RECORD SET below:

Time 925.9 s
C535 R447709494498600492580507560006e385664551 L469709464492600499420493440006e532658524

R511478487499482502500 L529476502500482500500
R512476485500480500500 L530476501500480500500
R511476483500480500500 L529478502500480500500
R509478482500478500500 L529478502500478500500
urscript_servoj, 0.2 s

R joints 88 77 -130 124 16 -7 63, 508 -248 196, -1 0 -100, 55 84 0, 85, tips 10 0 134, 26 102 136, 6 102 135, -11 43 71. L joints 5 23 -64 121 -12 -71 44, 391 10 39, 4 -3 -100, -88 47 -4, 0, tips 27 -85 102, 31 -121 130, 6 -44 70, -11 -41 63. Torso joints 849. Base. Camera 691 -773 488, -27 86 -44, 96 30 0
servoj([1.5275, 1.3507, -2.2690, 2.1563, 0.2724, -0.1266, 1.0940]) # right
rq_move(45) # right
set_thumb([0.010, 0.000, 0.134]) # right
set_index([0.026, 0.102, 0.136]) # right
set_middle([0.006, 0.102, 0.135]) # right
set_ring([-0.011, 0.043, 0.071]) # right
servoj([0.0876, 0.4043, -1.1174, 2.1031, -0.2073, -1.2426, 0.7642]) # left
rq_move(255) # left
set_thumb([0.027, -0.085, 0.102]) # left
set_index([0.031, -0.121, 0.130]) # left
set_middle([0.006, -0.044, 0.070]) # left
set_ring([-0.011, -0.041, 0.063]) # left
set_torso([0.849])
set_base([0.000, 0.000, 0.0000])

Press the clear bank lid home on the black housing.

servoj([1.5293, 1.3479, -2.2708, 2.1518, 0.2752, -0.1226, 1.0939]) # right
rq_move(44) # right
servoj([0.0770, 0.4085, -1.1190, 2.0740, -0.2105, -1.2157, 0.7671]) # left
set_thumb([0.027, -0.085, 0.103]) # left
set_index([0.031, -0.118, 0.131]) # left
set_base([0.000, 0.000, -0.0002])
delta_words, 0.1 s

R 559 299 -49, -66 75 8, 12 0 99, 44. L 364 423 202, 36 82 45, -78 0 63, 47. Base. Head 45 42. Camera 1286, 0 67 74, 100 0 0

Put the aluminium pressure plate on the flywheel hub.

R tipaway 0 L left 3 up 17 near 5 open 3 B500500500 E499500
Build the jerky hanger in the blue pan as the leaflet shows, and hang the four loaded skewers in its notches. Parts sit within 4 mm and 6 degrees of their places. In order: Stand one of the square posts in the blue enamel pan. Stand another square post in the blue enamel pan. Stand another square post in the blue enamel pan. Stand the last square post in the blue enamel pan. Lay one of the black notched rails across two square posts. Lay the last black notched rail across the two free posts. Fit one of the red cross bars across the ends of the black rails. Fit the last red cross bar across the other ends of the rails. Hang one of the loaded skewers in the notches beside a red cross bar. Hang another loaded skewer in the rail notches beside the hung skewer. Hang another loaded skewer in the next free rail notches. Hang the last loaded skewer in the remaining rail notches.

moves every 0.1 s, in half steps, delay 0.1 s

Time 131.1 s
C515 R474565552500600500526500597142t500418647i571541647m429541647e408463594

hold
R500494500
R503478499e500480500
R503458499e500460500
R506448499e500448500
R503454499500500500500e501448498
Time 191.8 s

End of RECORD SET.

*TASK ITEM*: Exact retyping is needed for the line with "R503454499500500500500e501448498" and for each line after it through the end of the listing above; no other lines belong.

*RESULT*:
R503454499500500500500e501448498
Time 191.8 s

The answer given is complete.